Que la crisis afecta a la salud ya ha quedado claro. Ahora, además, se considera un factor de riesgo cardiovascular. Así lo define la Sociedad Española de Cardiología que alerta de que el estrés derivado de problemas financieros y laborales o la preocupación por la pérdida de trabajo puede provocar un aumento de la secreción de las catecolaminas y de la tensión arterial, lo que a su vez favorece el desarrollo de la aterosclerosis, desencadenando complicaciones cardiovasculares asociadas, como infartos.
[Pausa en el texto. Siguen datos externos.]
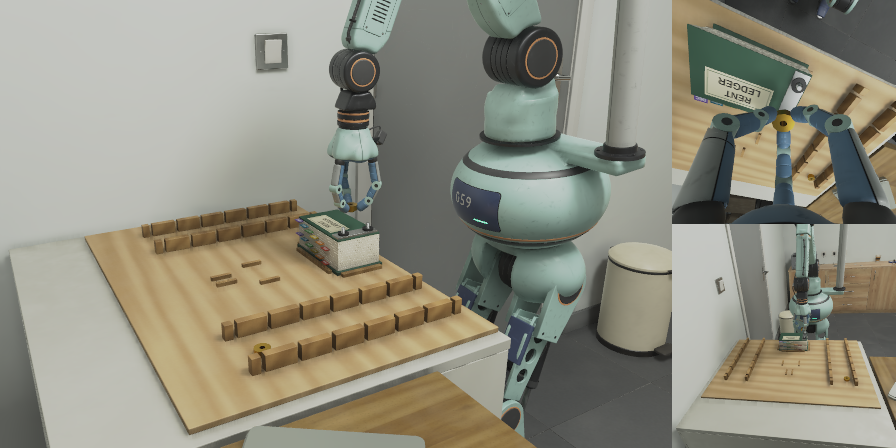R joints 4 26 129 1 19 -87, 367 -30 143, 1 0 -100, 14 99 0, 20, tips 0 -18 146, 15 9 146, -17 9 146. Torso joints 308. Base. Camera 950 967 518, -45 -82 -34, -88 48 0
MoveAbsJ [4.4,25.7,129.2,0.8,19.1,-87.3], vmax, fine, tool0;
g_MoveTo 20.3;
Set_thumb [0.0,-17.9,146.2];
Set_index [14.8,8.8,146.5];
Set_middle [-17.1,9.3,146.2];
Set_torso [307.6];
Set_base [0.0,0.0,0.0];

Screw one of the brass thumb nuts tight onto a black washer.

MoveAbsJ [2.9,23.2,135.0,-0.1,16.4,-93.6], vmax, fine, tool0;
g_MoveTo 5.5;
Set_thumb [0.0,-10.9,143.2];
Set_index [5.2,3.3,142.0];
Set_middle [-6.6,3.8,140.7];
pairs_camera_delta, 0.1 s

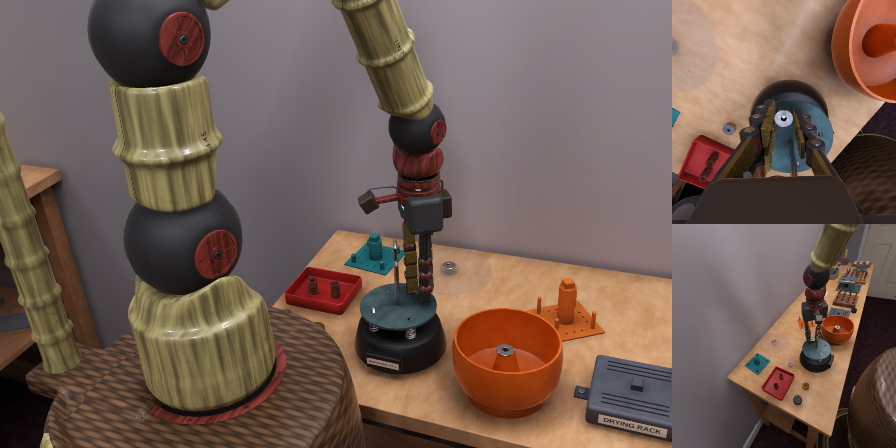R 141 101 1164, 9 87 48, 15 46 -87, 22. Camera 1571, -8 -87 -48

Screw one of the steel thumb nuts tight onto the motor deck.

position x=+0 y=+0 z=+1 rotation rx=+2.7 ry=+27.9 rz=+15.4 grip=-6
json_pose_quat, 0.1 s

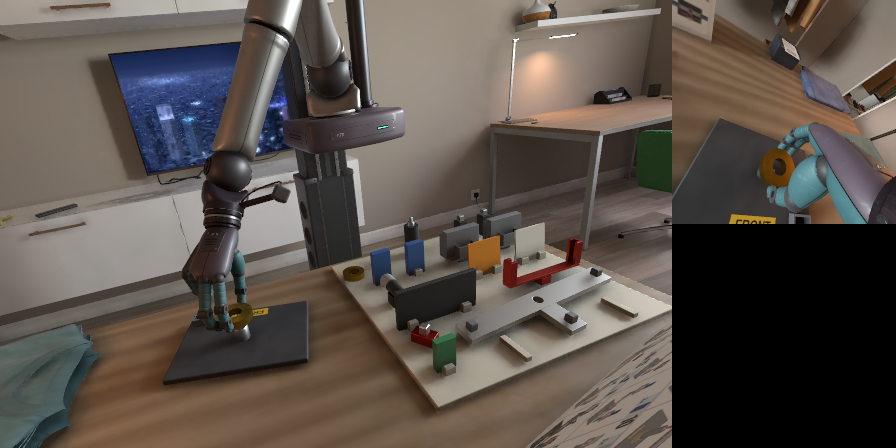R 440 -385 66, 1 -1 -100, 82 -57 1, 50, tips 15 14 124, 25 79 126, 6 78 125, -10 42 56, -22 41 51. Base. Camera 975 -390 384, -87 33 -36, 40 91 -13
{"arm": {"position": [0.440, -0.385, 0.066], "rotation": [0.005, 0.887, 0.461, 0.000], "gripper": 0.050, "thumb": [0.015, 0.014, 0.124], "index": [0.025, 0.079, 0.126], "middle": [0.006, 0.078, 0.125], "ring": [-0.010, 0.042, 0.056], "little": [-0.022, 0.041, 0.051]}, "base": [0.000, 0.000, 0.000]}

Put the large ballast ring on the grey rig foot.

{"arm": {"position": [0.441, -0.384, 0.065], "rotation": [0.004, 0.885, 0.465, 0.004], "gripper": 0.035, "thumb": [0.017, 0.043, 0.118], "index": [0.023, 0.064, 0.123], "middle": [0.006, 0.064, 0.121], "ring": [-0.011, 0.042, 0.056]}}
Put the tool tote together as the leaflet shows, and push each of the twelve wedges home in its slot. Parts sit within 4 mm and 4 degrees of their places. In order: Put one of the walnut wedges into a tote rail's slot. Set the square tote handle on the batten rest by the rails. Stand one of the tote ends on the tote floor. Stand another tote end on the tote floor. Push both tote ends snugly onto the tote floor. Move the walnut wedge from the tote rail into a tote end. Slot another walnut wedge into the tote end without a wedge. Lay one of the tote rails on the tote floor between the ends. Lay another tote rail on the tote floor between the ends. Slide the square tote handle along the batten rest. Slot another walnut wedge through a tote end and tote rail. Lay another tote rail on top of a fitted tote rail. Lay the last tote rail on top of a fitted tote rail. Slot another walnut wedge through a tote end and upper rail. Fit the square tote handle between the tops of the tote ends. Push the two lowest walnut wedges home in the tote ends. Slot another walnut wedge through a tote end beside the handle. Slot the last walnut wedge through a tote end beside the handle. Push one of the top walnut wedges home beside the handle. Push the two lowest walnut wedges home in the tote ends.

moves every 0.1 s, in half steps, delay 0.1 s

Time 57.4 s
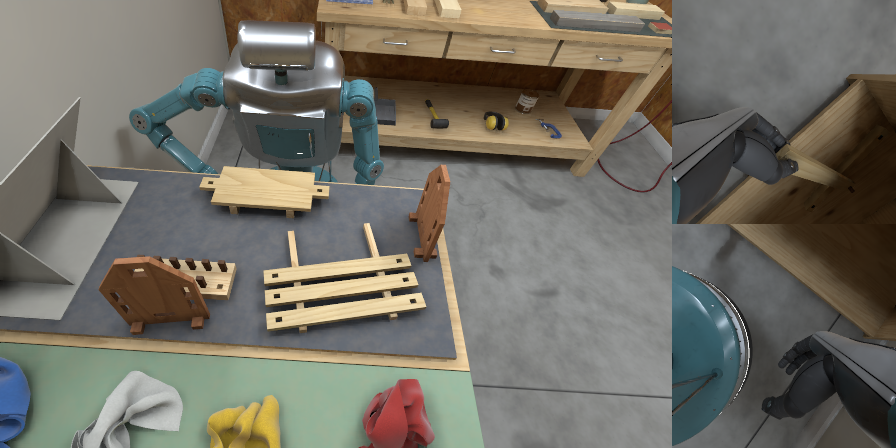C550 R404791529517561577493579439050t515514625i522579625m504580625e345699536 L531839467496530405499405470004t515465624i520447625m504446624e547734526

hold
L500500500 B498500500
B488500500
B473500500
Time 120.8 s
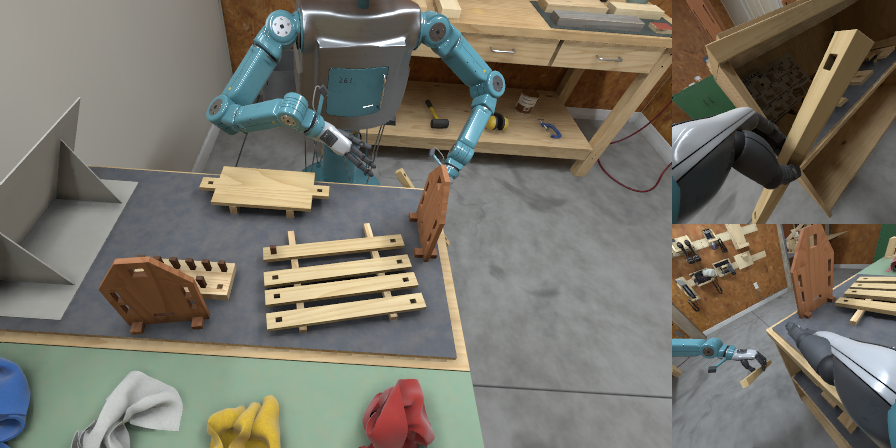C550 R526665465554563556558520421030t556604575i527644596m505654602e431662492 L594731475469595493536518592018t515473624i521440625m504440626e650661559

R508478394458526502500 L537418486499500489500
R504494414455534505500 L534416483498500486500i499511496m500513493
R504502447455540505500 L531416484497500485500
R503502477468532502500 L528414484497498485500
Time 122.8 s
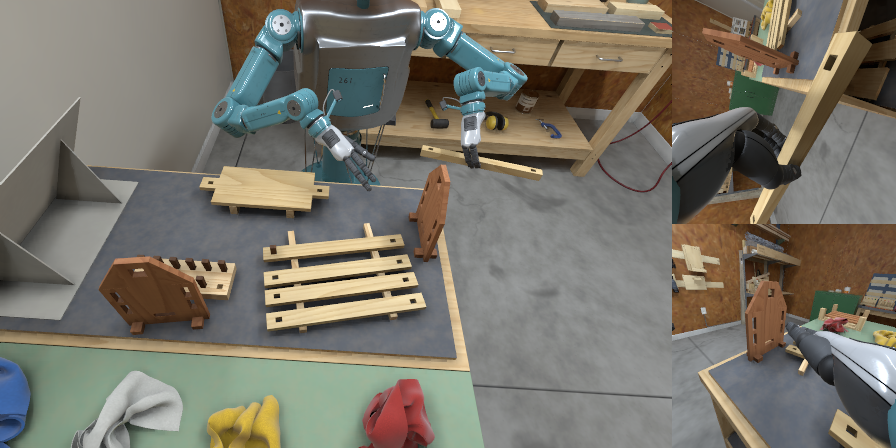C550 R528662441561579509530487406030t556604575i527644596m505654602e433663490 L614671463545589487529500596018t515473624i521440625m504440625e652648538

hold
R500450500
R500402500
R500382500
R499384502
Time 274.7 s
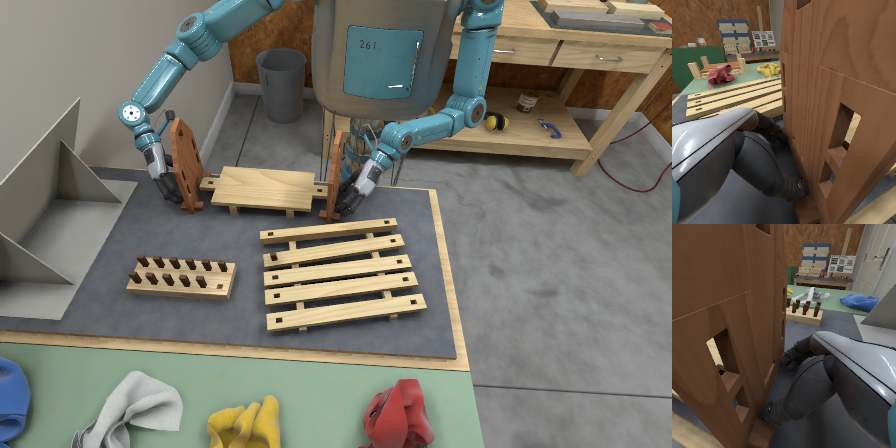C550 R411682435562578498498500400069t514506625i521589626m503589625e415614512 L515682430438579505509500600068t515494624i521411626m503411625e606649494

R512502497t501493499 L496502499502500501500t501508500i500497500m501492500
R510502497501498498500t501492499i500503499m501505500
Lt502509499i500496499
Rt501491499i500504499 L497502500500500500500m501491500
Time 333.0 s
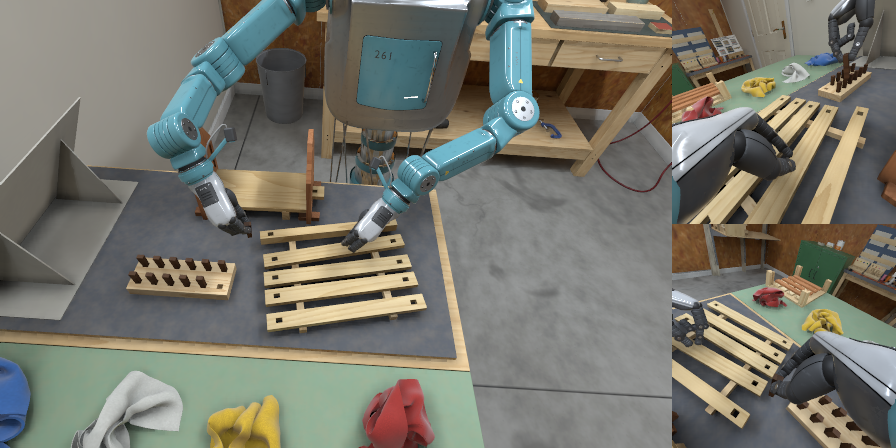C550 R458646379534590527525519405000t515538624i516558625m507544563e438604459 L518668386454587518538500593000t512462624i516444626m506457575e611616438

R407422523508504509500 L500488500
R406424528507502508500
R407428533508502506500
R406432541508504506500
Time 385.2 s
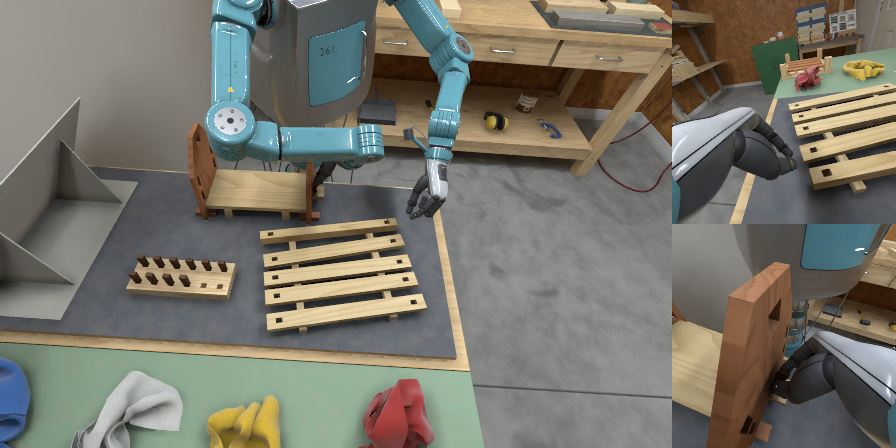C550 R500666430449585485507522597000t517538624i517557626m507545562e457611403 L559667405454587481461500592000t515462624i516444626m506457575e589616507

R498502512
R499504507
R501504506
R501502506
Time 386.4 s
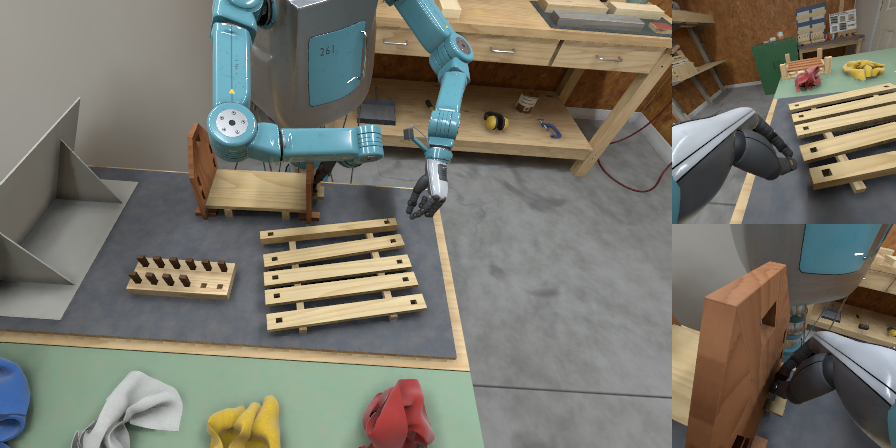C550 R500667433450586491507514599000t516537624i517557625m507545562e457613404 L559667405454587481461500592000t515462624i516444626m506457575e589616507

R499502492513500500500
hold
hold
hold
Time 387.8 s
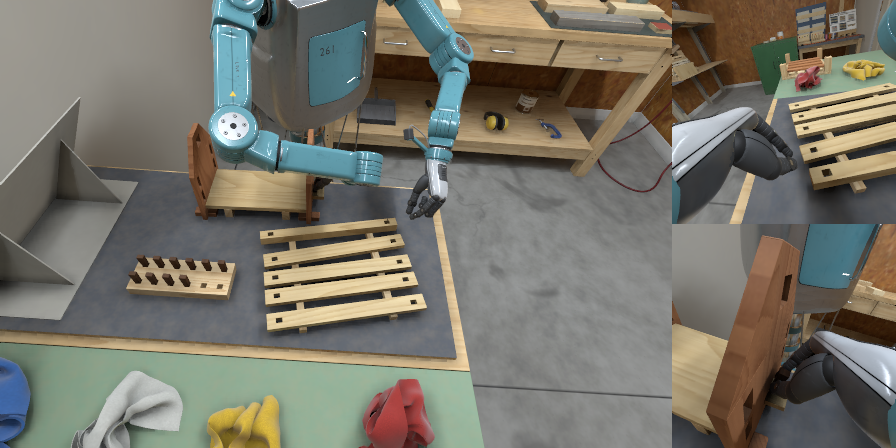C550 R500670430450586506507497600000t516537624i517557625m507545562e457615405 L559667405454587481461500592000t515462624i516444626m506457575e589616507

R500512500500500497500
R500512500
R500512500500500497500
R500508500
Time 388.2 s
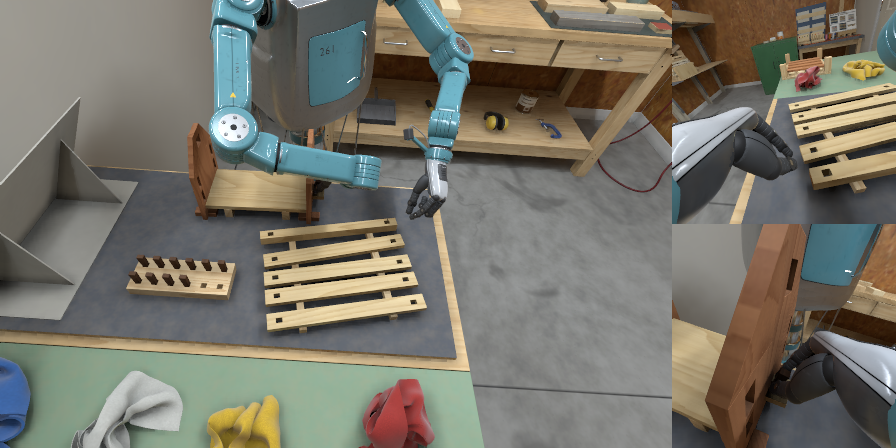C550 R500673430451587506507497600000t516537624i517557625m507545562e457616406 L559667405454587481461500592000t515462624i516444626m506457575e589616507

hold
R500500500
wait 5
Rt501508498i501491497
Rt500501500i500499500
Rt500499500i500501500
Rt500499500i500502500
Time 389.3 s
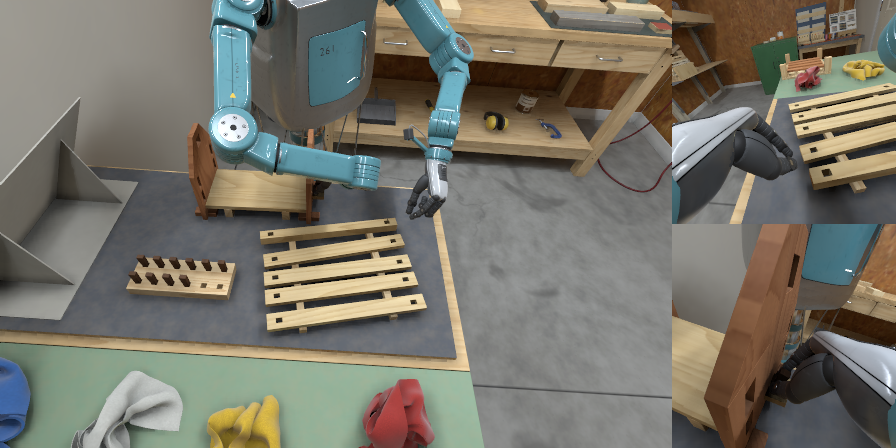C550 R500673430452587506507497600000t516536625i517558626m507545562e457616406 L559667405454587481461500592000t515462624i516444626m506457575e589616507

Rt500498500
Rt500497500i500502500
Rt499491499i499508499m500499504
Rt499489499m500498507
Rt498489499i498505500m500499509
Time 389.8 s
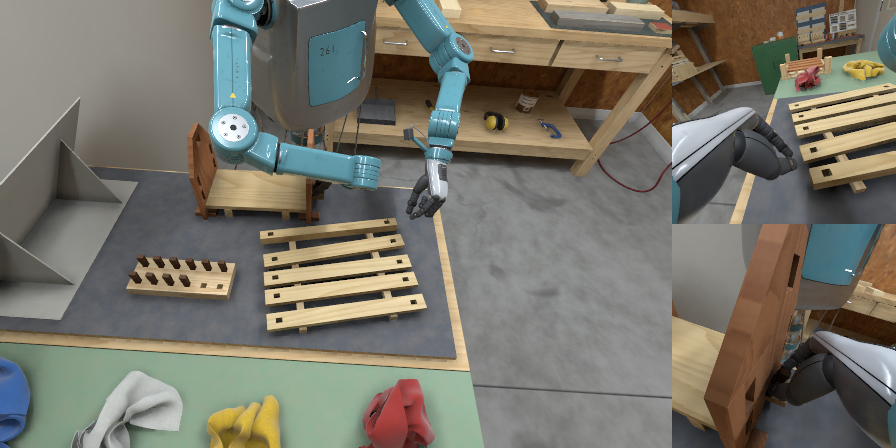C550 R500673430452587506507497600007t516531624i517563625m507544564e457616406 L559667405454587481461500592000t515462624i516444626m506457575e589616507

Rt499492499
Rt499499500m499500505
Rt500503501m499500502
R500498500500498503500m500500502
Aunque el estrés, dice esta sociedad científica, afecte en varios aspectos a la salud de las personas, el principal problema reside en que conlleva un mayor riesgo de infarto de miocardio. Así, los problemas e inquietudes en el ámbito laboral se han establecido, dicen, como factores desencadenantes del estrés.

 

"Se ha demostrado que los diferentes indicadores de estatus socioeconómico, y nivel educativo vinculado a otros factores de riesgo cardiovascular, se asocian de manera consistente a un mayor riesgo de padecer un infarto, en especial en países con elevado nivel de desarrollo", afirma Alfonso Varela, secretario de la Fundación Española del Corazón (FEC).

 

Estos problemas afectan, además, en mayor medida a una parte de la población. "En España, el perfil de paciente que puede verse más afectado, y por tanto convertirle en vulnerable, es el paciente de cualquier sexo y grupo de edad, en especial aquellos procedentes de estratos socioeconómicos bajos, con un nivel educativo inferior, y con elevados niveles de estrés, que pueden ser derivados de situaciones vitales estresantes, como problemas financieros, fracaso en los negocios o pérdida del empleo", sigue Varela.

 

Riesgos psicosociales cada vez más habituales pero también difíciles de diagnosticar y evitar. "Es muy difícil actuar sobre los factores psicosociales, ya que en muchos casos dependen de condiciones externas, no controlables por el propio paciente, como puede ser la pérdida del empleo", sostiene Varela.